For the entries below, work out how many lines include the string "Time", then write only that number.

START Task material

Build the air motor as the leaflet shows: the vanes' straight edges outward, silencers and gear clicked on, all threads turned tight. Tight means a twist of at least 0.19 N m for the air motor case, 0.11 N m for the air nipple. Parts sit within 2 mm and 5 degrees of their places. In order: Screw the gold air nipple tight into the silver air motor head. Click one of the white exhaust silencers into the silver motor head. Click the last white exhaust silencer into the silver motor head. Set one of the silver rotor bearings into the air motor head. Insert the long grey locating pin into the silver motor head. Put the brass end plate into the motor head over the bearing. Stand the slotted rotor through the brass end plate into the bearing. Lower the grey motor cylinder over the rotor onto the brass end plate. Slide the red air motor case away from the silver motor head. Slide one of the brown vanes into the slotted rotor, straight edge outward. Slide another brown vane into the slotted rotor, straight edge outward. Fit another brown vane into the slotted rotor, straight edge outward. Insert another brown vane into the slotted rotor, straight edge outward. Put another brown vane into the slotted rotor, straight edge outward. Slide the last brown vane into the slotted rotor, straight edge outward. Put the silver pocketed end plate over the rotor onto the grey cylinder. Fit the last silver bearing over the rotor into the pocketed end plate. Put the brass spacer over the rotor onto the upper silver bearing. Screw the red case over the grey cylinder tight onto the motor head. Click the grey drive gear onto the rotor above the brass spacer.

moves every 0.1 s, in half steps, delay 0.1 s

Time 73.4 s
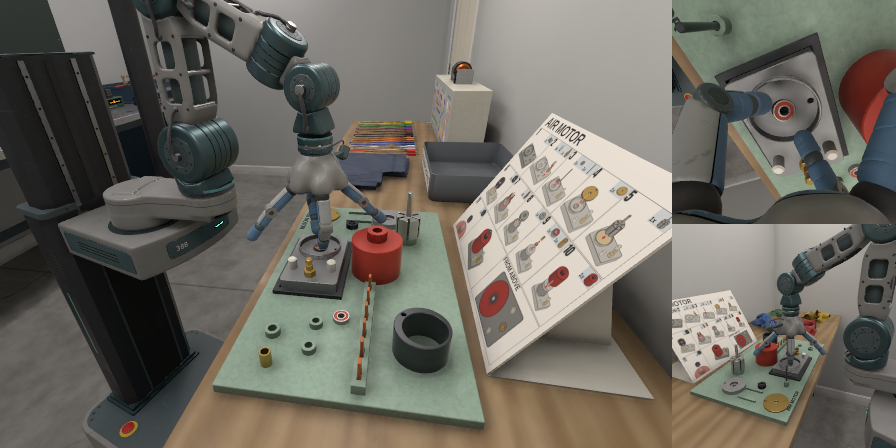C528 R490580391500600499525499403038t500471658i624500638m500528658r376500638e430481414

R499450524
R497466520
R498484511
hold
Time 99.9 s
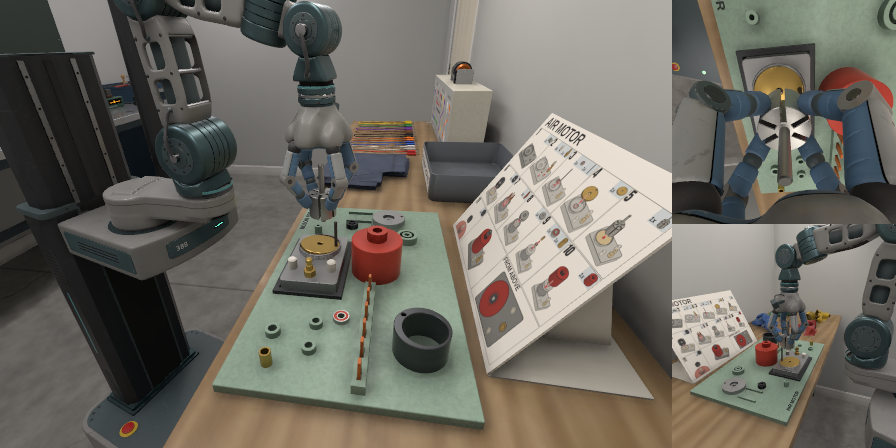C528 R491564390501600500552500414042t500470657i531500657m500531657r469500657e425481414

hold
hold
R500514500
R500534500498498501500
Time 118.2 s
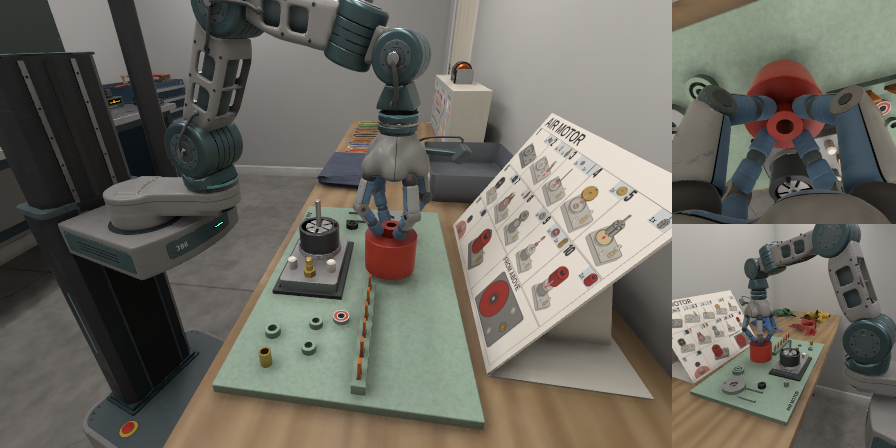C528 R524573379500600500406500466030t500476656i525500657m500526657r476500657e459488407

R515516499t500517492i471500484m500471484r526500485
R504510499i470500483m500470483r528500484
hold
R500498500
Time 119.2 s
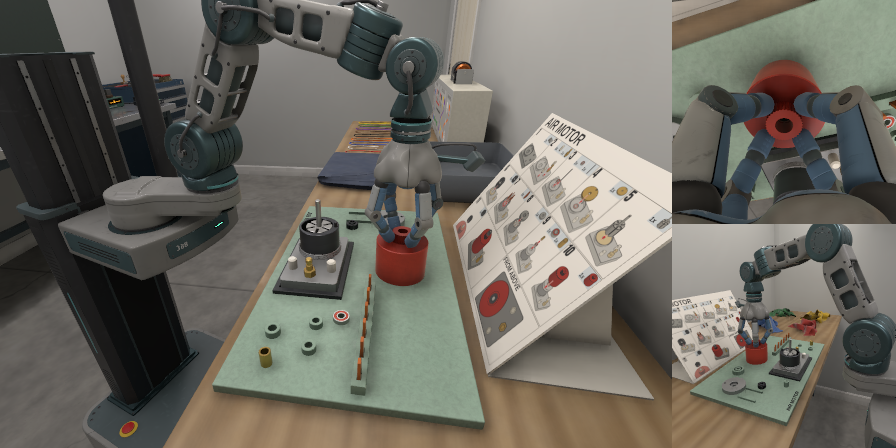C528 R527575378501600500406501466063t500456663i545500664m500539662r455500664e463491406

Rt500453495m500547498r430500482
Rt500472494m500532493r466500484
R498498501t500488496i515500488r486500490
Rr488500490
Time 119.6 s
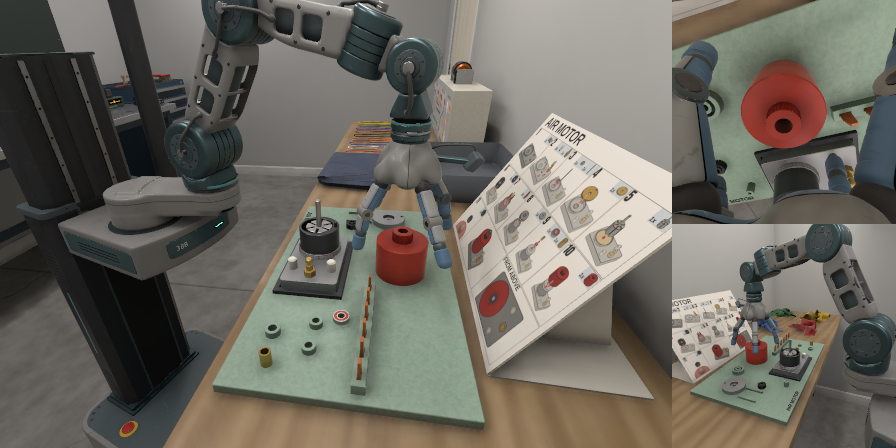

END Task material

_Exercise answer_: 5